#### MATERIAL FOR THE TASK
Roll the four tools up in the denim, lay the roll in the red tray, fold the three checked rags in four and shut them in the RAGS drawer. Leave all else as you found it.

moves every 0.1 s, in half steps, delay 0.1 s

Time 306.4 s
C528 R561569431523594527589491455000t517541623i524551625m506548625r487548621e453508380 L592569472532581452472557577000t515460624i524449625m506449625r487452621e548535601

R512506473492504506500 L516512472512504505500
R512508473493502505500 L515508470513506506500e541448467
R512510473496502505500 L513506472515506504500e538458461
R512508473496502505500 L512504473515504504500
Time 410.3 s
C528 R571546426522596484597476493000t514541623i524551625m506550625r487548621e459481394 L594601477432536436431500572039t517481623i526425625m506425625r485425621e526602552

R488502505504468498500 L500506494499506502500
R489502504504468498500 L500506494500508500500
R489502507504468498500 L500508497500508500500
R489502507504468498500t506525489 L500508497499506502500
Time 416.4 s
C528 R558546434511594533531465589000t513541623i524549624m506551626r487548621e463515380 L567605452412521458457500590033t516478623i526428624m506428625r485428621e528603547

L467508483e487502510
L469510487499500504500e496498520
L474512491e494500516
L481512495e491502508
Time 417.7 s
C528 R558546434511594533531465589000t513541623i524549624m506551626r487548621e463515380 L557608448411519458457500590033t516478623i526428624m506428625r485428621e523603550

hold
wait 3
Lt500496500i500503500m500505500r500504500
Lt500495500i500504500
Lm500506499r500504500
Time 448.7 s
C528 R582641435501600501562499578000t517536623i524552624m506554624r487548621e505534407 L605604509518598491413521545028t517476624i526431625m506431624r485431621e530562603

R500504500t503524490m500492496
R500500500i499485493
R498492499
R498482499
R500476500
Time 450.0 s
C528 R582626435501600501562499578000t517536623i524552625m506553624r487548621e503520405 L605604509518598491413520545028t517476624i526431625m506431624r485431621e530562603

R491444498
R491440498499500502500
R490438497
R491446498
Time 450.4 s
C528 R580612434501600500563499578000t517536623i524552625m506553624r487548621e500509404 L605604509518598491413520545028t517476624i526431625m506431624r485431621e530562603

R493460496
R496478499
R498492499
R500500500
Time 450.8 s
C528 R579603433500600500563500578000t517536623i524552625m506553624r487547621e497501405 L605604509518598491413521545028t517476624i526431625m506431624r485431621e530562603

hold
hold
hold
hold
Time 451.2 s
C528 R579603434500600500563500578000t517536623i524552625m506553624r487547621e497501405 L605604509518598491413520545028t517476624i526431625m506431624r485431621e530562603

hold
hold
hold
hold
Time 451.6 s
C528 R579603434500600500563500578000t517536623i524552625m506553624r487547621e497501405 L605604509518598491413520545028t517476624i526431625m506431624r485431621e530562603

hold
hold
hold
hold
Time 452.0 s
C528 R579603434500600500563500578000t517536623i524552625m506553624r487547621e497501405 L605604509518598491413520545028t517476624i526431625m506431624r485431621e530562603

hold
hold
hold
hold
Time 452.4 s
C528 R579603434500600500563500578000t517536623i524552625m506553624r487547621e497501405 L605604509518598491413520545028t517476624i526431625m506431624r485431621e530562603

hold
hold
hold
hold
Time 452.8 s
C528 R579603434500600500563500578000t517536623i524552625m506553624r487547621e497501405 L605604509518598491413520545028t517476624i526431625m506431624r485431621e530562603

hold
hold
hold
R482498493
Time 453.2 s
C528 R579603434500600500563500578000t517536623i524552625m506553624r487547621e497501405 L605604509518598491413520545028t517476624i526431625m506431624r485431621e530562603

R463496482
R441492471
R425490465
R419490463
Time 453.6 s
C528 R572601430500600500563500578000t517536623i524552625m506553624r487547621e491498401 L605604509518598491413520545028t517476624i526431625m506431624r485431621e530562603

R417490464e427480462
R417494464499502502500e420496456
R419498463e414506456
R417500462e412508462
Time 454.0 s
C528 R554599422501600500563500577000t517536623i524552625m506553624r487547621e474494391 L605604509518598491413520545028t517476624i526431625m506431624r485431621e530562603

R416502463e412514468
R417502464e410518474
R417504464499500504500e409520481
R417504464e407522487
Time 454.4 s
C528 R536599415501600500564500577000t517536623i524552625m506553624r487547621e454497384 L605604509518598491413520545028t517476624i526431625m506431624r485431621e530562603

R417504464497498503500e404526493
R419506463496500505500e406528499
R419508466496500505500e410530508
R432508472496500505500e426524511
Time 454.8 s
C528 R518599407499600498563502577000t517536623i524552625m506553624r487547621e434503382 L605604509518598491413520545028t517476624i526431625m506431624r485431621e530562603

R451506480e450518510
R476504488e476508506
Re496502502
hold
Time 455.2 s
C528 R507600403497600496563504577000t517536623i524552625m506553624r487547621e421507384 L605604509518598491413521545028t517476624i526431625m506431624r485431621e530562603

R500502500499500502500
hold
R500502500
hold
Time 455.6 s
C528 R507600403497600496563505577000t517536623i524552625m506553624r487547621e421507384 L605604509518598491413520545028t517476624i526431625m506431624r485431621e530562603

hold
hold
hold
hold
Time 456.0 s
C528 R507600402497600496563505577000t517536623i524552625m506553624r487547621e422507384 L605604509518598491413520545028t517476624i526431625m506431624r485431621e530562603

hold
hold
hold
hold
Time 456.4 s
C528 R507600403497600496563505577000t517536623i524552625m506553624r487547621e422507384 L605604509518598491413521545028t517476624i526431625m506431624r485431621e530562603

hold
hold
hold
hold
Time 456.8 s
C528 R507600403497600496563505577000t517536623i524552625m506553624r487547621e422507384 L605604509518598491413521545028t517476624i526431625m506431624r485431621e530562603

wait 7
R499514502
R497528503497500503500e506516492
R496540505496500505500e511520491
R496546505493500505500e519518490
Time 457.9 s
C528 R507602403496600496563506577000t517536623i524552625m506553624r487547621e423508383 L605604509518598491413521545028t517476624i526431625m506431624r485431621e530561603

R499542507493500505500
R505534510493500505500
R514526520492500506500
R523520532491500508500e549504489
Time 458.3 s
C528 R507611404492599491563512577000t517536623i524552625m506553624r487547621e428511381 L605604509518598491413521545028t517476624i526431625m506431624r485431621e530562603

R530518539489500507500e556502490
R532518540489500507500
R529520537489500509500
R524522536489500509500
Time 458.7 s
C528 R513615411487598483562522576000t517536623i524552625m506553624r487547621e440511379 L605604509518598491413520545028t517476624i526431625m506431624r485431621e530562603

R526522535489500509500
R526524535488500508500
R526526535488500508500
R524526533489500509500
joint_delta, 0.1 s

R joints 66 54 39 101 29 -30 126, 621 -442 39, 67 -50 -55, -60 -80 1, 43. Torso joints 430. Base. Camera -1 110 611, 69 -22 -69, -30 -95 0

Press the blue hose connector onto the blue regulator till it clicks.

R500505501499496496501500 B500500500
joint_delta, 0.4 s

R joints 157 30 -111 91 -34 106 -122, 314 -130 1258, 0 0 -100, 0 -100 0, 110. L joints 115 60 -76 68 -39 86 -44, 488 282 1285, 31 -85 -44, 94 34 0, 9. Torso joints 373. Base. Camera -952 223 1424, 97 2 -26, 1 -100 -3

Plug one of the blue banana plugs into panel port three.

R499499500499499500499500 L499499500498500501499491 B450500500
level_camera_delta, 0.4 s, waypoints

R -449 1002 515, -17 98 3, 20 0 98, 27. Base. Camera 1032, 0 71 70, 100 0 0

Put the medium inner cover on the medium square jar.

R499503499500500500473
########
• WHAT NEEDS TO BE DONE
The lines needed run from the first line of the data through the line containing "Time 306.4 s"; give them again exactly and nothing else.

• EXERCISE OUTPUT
Roll the four tools up in the denim, lay the roll in the red tray, fold the three checked rags in four and shut them in the RAGS drawer. Leave all else as you found it.

moves every 0.1 s, in half steps, delay 0.1 s

Time 306.4 s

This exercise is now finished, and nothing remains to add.